The two figures are similar find the ratios (A toB) of the perimeter
Yes, I understand. So let's break it down step by step.
First, you define the length of each side of the smaller equilateral triangle as x. Since the perimeter of the smaller triangle is 42 cm, we can set up the equation as 3x = 42. This is because an equilateral triangle has three equal sides.
Next, you determine the length of the larger equilateral triangle. You mention that the length of the larger triangle is 2x, as it is twice the length of the smaller triangle.
Then, you place two of the smaller triangles along a side of the larger triangle, and the third smaller triangle fits between the two other small ones.
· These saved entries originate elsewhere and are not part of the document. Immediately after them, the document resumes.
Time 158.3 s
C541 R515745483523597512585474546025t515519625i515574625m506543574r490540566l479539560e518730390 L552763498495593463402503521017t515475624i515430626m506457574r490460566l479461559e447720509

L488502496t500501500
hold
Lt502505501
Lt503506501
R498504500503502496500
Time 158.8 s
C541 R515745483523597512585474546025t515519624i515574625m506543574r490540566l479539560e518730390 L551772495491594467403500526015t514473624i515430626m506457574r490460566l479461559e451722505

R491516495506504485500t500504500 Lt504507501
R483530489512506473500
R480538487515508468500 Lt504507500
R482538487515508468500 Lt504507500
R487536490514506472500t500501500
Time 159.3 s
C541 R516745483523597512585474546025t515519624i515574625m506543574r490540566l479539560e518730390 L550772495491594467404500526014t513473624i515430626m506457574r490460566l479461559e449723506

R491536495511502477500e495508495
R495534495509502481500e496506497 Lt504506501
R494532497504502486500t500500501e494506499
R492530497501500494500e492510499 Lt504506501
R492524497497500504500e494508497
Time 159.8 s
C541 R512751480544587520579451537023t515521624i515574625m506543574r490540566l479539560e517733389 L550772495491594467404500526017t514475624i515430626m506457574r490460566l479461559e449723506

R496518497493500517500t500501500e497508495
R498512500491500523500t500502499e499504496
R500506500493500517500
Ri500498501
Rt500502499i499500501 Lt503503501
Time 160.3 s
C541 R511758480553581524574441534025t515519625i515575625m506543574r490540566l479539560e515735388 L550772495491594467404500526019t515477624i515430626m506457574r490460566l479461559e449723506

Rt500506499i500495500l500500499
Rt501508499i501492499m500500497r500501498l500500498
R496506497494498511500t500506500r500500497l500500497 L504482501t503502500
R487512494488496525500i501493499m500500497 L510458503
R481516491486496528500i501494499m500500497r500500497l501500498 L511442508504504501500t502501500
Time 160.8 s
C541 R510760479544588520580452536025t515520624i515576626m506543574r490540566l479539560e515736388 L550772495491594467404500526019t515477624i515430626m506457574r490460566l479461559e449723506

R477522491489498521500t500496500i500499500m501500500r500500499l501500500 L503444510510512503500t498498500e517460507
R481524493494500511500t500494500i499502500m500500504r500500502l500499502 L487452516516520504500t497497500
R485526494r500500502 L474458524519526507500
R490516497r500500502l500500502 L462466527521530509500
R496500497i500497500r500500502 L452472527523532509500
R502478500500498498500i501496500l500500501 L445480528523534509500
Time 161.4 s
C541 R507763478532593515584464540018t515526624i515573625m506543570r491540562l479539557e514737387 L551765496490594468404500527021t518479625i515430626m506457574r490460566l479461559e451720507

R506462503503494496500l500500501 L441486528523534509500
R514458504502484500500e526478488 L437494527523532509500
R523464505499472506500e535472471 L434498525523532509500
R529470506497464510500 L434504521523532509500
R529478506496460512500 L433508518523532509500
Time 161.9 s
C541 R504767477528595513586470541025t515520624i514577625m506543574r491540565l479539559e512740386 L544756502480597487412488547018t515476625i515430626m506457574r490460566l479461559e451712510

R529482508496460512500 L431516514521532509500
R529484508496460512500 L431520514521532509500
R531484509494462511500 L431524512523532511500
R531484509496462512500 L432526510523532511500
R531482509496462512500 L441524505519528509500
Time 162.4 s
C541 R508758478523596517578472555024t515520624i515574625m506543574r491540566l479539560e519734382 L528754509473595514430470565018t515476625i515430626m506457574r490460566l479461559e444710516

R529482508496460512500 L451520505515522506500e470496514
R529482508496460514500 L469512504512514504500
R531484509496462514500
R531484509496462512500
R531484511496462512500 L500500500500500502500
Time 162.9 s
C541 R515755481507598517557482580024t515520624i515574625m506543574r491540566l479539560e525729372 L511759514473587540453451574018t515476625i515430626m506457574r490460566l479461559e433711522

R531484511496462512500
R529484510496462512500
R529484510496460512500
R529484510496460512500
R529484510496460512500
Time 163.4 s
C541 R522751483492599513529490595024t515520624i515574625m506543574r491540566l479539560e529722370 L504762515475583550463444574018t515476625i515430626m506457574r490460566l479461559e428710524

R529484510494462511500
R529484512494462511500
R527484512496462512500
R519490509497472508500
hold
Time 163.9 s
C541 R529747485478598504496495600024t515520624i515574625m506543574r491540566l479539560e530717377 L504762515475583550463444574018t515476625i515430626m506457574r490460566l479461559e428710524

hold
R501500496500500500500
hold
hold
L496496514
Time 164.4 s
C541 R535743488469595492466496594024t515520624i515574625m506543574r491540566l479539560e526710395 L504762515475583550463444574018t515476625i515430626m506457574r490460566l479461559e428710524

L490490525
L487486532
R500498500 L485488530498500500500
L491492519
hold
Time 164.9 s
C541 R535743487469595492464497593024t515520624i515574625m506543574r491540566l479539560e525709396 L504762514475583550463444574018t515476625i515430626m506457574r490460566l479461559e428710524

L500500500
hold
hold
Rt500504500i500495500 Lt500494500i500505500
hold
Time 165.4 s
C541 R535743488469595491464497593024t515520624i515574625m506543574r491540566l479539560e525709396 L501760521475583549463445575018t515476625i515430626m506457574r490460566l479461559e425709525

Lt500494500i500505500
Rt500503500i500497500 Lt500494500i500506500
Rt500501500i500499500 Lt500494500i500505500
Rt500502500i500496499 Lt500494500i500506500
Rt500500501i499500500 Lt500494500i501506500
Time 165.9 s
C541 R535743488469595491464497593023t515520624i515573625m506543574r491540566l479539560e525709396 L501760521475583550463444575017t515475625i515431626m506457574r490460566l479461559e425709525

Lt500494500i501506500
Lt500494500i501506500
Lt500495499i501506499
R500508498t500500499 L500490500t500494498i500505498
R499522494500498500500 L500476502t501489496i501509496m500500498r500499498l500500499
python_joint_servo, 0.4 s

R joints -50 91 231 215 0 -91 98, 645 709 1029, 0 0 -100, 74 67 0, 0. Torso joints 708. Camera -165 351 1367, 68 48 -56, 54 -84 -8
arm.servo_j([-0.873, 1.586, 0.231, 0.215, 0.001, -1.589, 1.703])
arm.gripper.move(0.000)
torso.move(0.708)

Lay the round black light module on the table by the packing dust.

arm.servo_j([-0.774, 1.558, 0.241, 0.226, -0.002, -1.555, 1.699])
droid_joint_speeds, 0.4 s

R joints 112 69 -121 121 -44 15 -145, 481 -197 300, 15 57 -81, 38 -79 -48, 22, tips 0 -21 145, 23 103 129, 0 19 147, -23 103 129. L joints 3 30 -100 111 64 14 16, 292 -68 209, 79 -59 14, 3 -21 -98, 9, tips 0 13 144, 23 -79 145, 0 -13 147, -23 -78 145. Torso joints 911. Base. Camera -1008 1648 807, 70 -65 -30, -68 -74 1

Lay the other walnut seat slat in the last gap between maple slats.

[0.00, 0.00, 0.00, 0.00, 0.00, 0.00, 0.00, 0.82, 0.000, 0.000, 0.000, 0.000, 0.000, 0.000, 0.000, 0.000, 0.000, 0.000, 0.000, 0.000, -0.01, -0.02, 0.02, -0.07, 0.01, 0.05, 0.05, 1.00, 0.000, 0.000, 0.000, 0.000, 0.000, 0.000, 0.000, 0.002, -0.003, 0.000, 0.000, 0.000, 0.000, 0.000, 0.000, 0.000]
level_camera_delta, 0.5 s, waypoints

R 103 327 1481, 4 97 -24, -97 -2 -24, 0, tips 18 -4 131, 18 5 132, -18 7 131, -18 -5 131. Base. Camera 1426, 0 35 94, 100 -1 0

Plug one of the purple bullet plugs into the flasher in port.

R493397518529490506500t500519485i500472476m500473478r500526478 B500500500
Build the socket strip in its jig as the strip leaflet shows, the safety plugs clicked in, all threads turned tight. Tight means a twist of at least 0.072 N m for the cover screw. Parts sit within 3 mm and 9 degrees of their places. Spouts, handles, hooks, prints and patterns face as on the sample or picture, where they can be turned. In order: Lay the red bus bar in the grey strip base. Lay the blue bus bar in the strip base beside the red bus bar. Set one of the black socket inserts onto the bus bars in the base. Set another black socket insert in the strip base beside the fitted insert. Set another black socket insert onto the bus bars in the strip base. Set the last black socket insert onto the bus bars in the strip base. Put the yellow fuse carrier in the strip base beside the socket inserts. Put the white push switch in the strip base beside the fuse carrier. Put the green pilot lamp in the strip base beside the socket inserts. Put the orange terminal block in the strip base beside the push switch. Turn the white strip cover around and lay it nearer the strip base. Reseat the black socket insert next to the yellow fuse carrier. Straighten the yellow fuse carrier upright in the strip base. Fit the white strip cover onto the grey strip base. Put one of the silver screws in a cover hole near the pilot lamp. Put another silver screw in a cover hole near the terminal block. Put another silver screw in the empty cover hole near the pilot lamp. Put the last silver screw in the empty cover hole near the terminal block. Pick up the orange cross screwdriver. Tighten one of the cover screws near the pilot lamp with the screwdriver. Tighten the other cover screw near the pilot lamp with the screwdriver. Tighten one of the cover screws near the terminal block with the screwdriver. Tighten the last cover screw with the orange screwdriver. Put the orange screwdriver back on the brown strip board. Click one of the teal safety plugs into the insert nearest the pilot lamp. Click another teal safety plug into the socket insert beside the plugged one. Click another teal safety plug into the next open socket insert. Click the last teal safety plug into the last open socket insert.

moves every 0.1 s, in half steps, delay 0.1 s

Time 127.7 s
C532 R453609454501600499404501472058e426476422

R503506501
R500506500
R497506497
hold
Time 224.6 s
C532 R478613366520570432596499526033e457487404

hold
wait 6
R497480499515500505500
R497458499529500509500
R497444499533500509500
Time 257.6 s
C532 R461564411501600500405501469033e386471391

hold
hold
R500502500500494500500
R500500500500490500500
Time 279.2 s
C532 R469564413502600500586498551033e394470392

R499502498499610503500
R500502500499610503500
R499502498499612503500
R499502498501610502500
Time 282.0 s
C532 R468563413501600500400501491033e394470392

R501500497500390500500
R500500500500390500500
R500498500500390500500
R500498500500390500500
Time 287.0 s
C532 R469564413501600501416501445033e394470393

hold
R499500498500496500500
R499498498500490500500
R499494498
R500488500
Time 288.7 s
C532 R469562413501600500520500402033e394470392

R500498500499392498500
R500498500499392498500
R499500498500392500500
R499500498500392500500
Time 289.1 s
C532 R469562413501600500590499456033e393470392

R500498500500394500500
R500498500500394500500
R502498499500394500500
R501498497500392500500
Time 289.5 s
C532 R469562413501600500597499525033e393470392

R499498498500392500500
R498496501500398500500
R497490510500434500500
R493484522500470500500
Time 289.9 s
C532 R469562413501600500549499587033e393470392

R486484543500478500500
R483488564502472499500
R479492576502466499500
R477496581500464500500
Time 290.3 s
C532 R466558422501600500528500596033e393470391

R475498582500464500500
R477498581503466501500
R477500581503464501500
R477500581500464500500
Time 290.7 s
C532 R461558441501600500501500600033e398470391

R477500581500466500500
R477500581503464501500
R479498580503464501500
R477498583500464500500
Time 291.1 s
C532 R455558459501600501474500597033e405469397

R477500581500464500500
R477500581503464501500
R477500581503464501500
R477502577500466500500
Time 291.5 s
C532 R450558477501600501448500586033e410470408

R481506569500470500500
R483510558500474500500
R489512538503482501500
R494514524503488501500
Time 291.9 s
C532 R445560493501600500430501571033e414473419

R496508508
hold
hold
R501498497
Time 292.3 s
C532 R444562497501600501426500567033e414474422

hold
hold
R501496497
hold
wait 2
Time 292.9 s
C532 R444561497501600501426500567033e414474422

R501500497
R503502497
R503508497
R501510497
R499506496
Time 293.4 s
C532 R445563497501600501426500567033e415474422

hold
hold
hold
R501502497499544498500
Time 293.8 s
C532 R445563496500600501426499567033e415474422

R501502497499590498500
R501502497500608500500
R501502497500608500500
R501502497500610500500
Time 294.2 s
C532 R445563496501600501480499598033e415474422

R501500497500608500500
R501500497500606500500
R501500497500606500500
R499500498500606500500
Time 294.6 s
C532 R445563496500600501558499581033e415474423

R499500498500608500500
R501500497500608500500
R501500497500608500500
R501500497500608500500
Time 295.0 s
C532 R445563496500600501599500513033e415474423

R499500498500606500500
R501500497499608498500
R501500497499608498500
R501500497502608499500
Now, let's calculate the perimeter of the pentagon. We "walk" around the perimeter and observe that it consists of the sum of the sides of the three smaller triangles (x + x + x) and the sum of the sides of the two larger triangles (2x + 2x).
Putting it all together, the perimeter of the pentagon is x + x + x + 2x + 2x.
Simplifying, we have 3x + 4x, which equals 7x.
Therefore, the perimeter of the pentagon can be expressed as 7x. To find the actual perimeter, substitute x with its value of 14 (as we found earlier, x = 14).
Hence, the perimeter of the pentagon is 7 * 14 = 98 cm.